Гильберт. Ничуть. Даже скорее напротив, если он признает, что в высшем своем развитии все виды критики являются только настроением и что мы больше всего верны себе, когда мы бываем непоследовательны. Эстетический критик, верный во всем только принципу красоты, всегда будет искать новых и новых впечатлений, он выведает у каждой школы тайну ее очарования, быть может, преклонит колени перед чужими алтарями и, если ему вздумается, улыбнется загадочным новым богам. То, что люди зовут нашим прошлым, может быть, очень близко касается их, но совсем не касается нас. Тот, кто оглядывается на свое прошлое, заслуживает того, чтобы не иметь будущего. Когда мы нашли выражение для какого-нибудь настроения, мы покончили с ним. Вы смеетесь, но, поверьте мне, это так. Вчера мы пленялись реализмом. Он вызывал тот nouveau frisson, к которому и стремился. Его подвергали анализу, объясняли, и наконец он всем надоел. На закате дня явился «люминист» в живописи и «символист» в поэзии, а в России внезапно пробудился дух Средневековья, этот дух, свойственный не времени, но темпераменту, на мгновение взволновавший нас роковым обаянием страдания. Теперь кричать – о романтизме и уже трепещут листья в долине, а по алым вершинам холмов легкими позлащенными топами шествует Красота. Конечно, старые формы творчества еще остаются. С утомительной повторяемостью художники воспроизводят сами себя или друг друга. Но критика непрестанно идет вперед, но критик непрестанно развивается.
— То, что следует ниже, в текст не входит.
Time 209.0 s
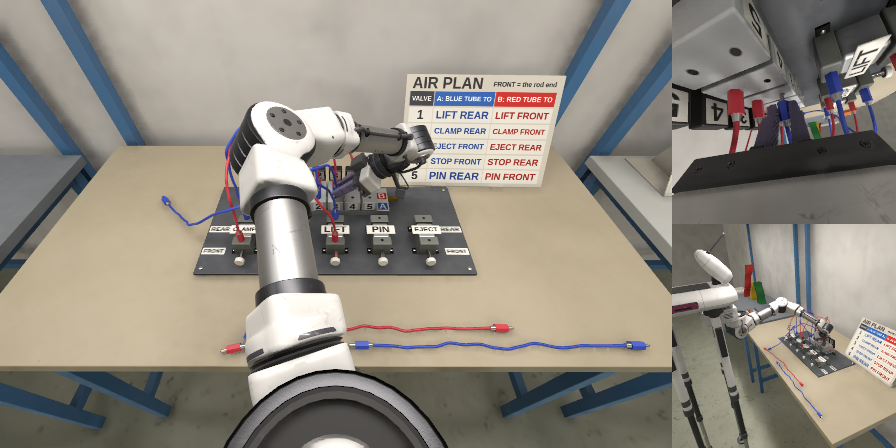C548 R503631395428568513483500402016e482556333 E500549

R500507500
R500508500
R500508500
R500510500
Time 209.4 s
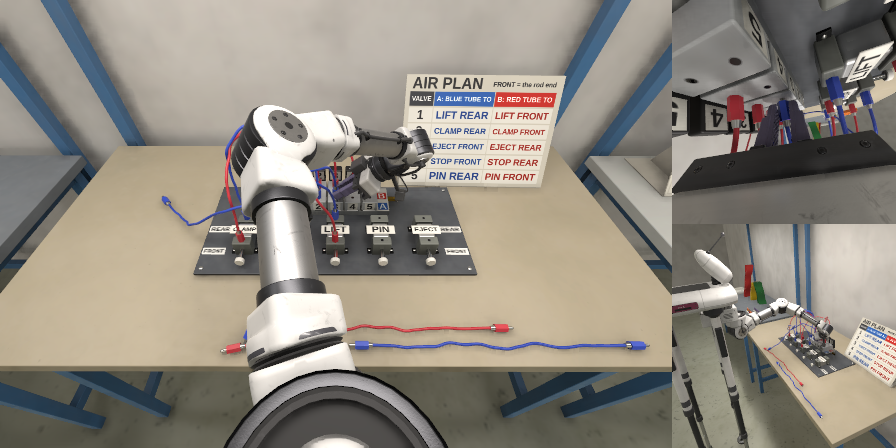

И опять-таки критик не ограничен субъективной формой выражения. Ему принадлежит метод драматический, так же как метод эпический. Он может пользоваться диалогом, как сделал тот, кто заставил Мильтона с Марвелем беседовать о природе комедии и трагедии, он может устроить между Сиднеем и лордом Бруком в тени дубов Пенсхерста спор о литературе. Или выбрать форму повествовательную, как это обычно у Патера: каждый из его «Вымышленных портретов» – ведь так называется его книга? – являет под видом причудливого рассказа тонкий и совершенный образец критики, разбирающей то художника Ватто, то философа Спинозу, то языческое начало в раннем Ренессансе и, наконец, источники Aufklärung’a, этого озарения, забрезжившего в Германии в XVIII веке, так много давшего и нашей культуре. Творческие критики всего мира всегда пользовались диалогом, этой чудесной литературной формой, которую употребляли все, от Платона до Лукиана, от Лукиана до Джордано Бруно, от Бруно до великого язычника, которым восхищался Карлейль, и никогда диалог, как метод самовыражения, не потеряет для мыслителя своей привлекательности. При помощи диалога он может и открыть, и утаить самого себя, дать воплощение каждой фантазии, каждому настроению – дать реальность. При помощи диалога он может показать нам предмет с разных точек зрения, показать нам его в выпуклом виде, как делает это скульптор, и таким образом создать те богатые и осязаемые эффекты, которые из каких-то проселочных тропинок внезапно появляются при развитии главной идеи, полнее освещая ее, или слагаются под влиянием тех счастливых последующих мыслей, которые придают окончательную полноту главной схеме и все-таки отмечены изысканной прелестью случайности.